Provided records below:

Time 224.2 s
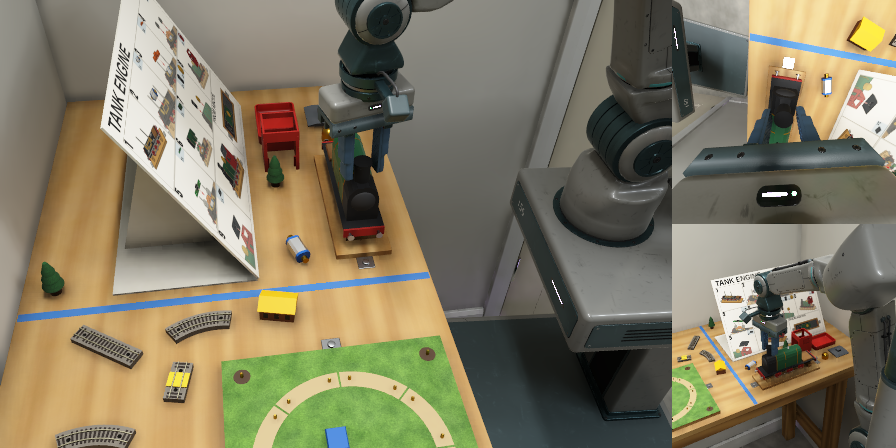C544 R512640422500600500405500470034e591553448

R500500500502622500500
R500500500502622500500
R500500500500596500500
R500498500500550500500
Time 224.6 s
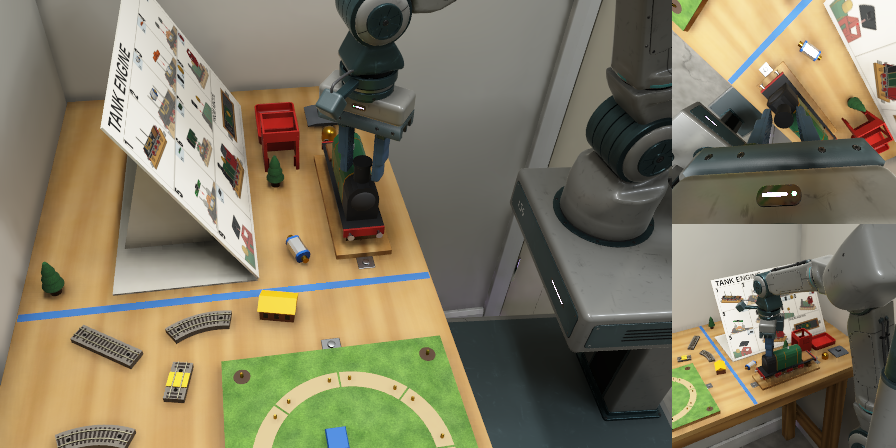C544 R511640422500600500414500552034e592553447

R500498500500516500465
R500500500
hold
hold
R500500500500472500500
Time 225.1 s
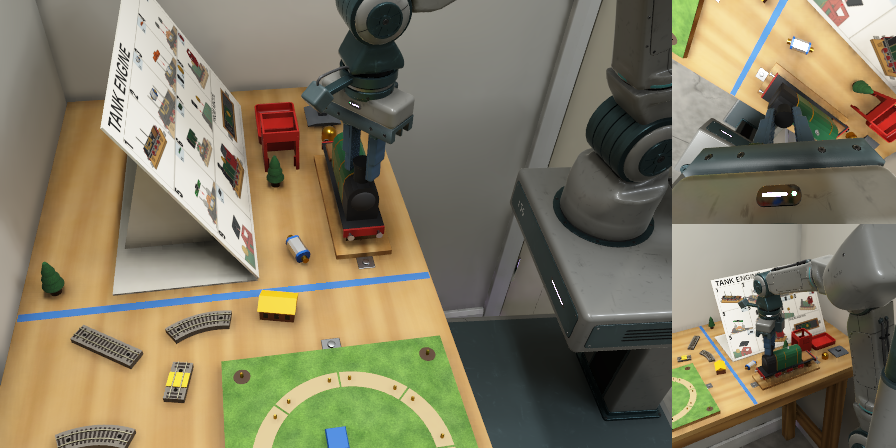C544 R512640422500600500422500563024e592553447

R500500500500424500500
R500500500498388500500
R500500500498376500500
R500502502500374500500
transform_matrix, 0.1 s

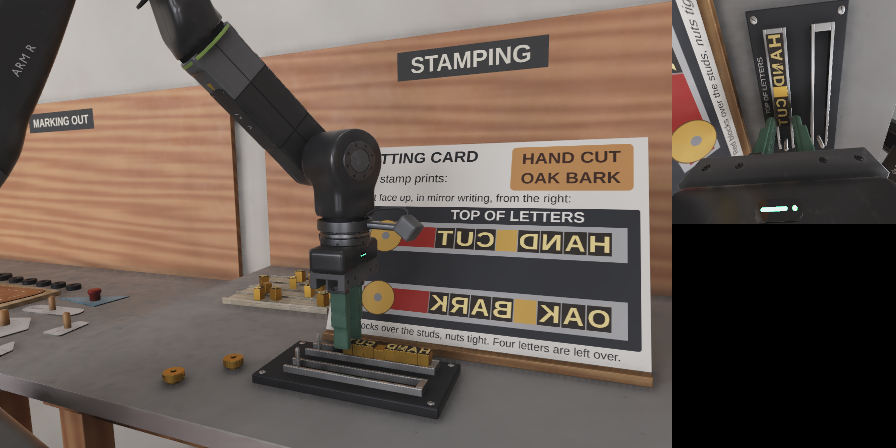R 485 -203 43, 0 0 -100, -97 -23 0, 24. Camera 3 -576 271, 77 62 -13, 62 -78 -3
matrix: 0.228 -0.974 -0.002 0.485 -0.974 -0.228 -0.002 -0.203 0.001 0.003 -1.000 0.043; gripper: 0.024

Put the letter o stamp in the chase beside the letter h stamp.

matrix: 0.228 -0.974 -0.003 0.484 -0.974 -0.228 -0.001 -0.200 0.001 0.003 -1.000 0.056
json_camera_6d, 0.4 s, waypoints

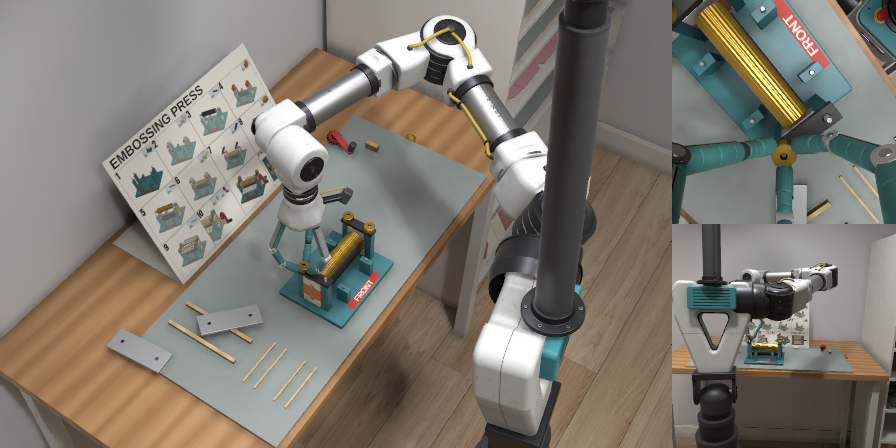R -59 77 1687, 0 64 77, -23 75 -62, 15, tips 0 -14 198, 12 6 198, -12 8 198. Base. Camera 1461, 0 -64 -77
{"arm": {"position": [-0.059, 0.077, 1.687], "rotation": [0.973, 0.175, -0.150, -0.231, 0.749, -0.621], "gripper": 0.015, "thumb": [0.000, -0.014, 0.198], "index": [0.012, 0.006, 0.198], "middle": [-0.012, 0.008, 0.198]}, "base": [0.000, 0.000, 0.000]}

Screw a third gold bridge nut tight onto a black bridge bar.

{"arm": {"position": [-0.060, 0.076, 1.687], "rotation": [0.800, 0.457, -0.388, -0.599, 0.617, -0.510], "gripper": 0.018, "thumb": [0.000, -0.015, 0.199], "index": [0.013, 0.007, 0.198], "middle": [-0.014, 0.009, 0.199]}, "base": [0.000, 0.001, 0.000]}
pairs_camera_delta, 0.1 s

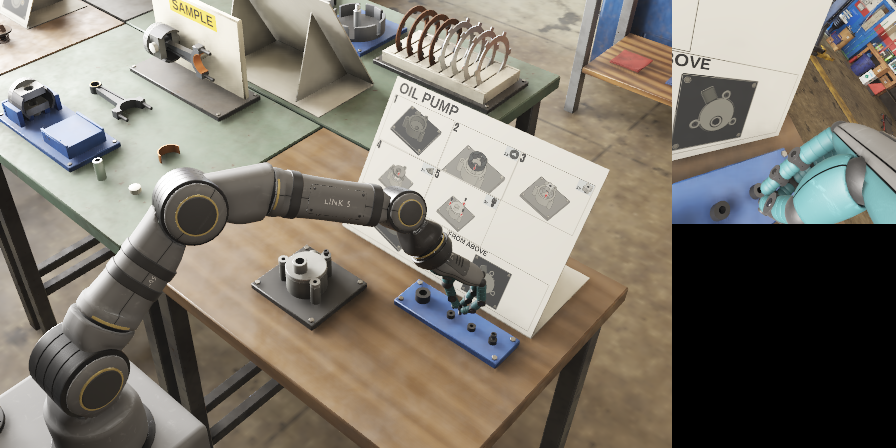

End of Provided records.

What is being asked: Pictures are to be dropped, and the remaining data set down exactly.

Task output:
Time 224.2 s
C544 R512640422500600500405500470034e591553448

R500500500502622500500
R500500500502622500500
R500500500500596500500
R500498500500550500500
Time 224.6 s
C544 R511640422500600500414500552034e592553447

R500498500500516500465
R500500500
hold
hold
R500500500500472500500
Time 225.1 s
C544 R512640422500600500422500563024e592553447

R500500500500424500500
R500500500498388500500
R500500500498376500500
R500502502500374500500
transform_matrix, 0.1 s

R 485 -203 43, 0 0 -100, -97 -23 0, 24. Camera 3 -576 271, 77 62 -13, 62 -78 -3
matrix: 0.228 -0.974 -0.002 0.485 -0.974 -0.228 -0.002 -0.203 0.001 0.003 -1.000 0.043; gripper: 0.024

Put the letter o stamp in the chase beside the letter h stamp.

matrix: 0.228 -0.974 -0.003 0.484 -0.974 -0.228 -0.001 -0.200 0.001 0.003 -1.000 0.056
json_camera_6d, 0.4 s, waypoints

R -59 77 1687, 0 64 77, -23 75 -62, 15, tips 0 -14 198, 12 6 198, -12 8 198. Base. Camera 1461, 0 -64 -77
{"arm": {"position": [-0.059, 0.077, 1.687], "rotation": [0.973, 0.175, -0.150, -0.231, 0.749, -0.621], "gripper": 0.015, "thumb": [0.000, -0.014, 0.198], "index": [0.012, 0.006, 0.198], "middle": [-0.012, 0.008, 0.198]}, "base": [0.000, 0.000, 0.000]}

Screw a third gold bridge nut tight onto a black bridge bar.

{"arm": {"position": [-0.060, 0.076, 1.687], "rotation": [0.800, 0.457, -0.388, -0.599, 0.617, -0.510], "gripper": 0.018, "thumb": [0.000, -0.015, 0.199], "index": [0.013, 0.007, 0.198], "middle": [-0.014, 0.009, 0.199]}, "base": [0.000, 0.001, 0.000]}
pairs_camera_delta, 0.1 s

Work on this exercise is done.